Roose-Evans also edited the letters of Joyce Grenfell to her mother, Darling Ma, as well as her wartime journals, The Time of My Life. In addition he wrote for Maureen Lipman an entertainment about life of Joyce Grenfell entitled Re:Joyce! and directed the first performances. It later played two sell-out seasons in the West End.

Roose-Evans' papers are lodged at the Harry Ransom Center, the University of Texas at Austin.

==Personal life and death==
Roose-Evans had two major relationships in his life: the first was with the actor David March whom he met as a student in Oxford and with whom he lived until 1960. In 1958 he met the actor Hywel Jones, who would be his partner for the next 54 years. Jones died in 2013, and Roose-Evans wrote a memoir of their life together.

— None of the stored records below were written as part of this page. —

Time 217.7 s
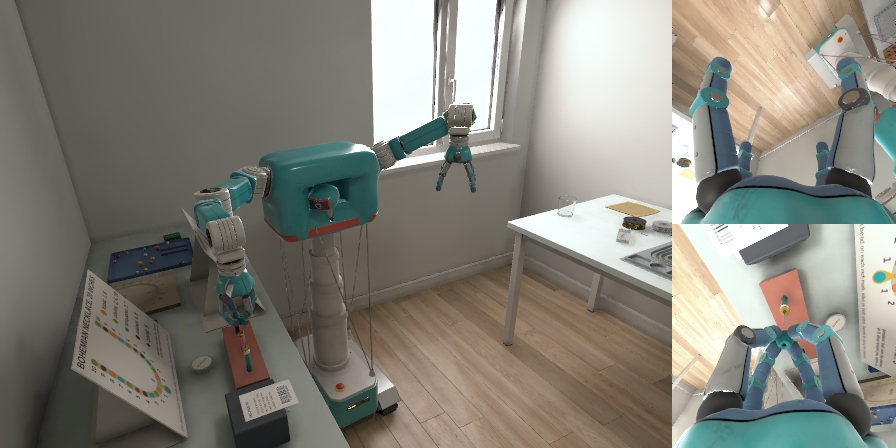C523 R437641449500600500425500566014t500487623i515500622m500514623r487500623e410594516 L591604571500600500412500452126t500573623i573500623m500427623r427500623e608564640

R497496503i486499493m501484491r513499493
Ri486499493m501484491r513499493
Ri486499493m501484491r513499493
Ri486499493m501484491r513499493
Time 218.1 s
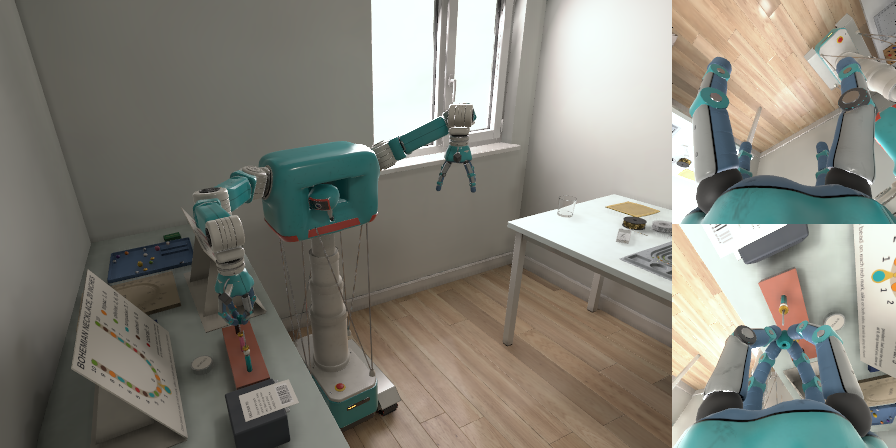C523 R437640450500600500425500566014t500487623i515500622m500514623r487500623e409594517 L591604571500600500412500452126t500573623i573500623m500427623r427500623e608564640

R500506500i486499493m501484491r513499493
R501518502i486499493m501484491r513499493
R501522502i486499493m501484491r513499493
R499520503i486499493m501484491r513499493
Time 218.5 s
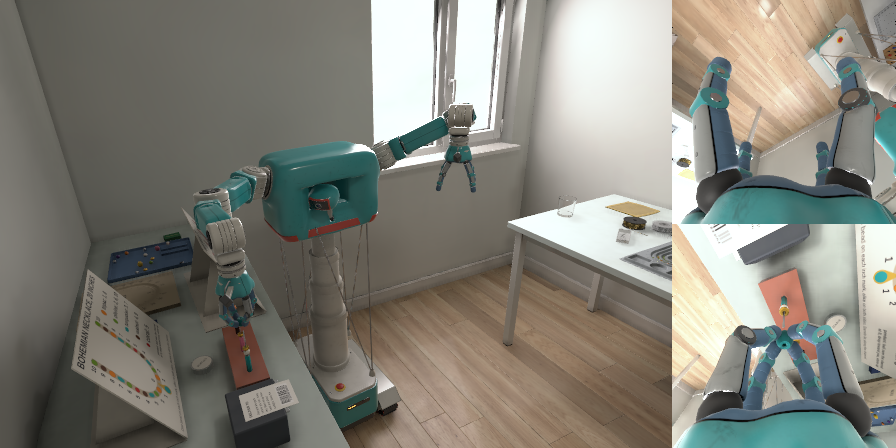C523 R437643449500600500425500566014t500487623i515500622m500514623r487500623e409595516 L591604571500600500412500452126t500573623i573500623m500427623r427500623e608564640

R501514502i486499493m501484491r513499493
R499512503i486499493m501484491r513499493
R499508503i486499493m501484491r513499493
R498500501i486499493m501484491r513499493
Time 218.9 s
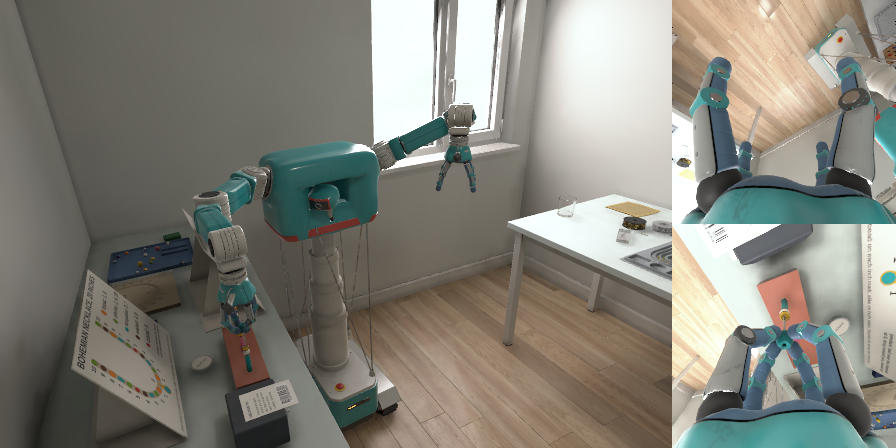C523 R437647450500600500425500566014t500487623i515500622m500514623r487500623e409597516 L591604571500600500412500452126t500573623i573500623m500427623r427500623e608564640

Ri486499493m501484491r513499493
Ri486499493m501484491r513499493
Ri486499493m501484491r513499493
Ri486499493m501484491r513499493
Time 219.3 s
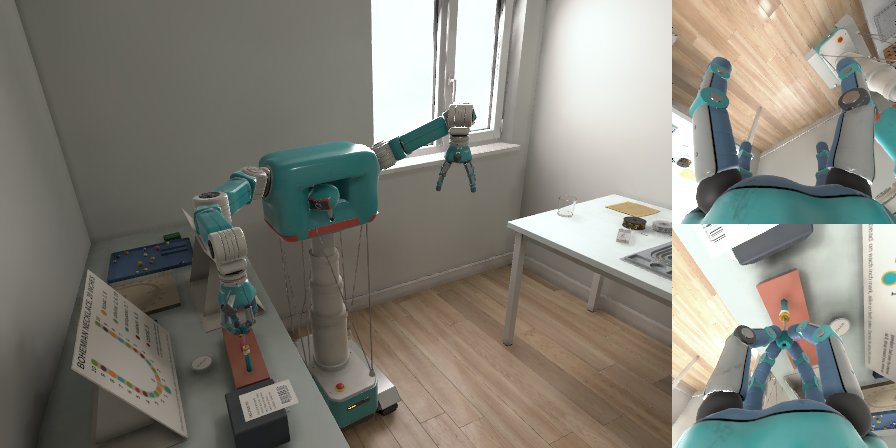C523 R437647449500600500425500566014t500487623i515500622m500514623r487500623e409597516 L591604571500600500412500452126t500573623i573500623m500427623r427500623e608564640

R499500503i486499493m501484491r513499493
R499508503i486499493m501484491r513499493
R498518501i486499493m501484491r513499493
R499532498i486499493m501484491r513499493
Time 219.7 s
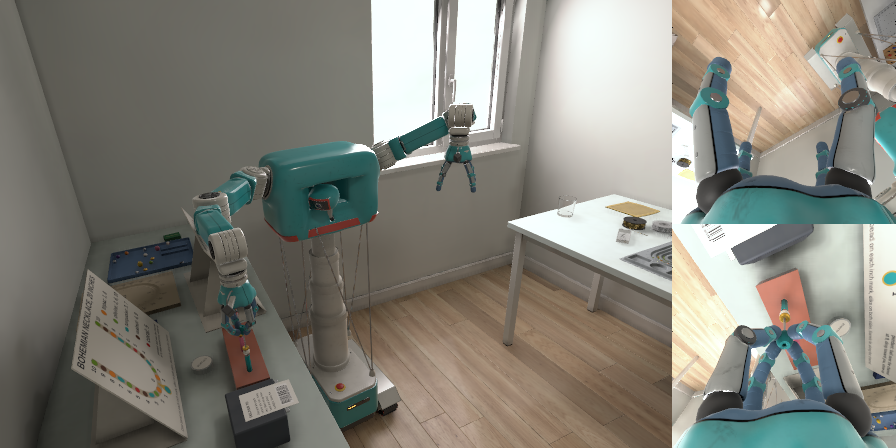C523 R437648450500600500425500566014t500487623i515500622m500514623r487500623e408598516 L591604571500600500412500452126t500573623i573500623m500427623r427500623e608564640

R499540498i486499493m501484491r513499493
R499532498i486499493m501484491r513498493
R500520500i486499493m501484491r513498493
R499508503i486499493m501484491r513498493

Roose-Evans died on 26 October 2022, at the age of 94.

==Books==
Roose-Evans is the author of
- Directing a Play (1968)
- Experimental Theatre from Stanislavsky to Peter Brook (1970)
- London Theatre: From the Globe to the National (1977) ISBN 978-0-7148-1766-8
- Inner Journey: Outer Journey (1987) (reprinted 2019 with a new foreword by Rowan Williams)
- The Cook-a-Story Book
- Passages of the Soul: Ritual Today (1995)
- The Inner Stage: Finding a Centre in Prayer and Ritual (1995) ISBN 978-1-56101-001-1
- One Foot on the Stage: The Biography of Richard Wilson (1996)
- Cook-a-Story: The Bleddfa Cook Book (2005)
- Opening Doors and Windows A Memoir In Four Acts (2009)
- Finding Silence 52 meditations for Daily Living (2009)
- Blue Remembered Hills: A Radnorshire Journey (2017) ISBN 978-1-9998-3799-0
- A Life Shared, Port Meadow Press, [2018], ISBN 978-1-9998379-5-2
- Older: A Thought Diary (2019)
- Behold the Word: 52 Visual Meditations (2020) (with John Rowlands-Pritchard)

and a number of children's books, including
- The Adventures of Odd and Elsewhere (1971)
- The Secret Of The Seven Bright Shiners (1972)
- Elsewhere and the Gathering of the Clowns (1974)
- Odd and the Great Bear (1974)
- The Return Of The Great Bear (1975 May) ISBN 978-0-233-96647-2
- Odd to the Rescue! (1975)
- The Secret Of Tippity Witchit (1975 October)
- The Lost Treasure of Wales (1977)
- The Christ Mouse

The Odd and Elsewhere series was illustrated by Brian Robb.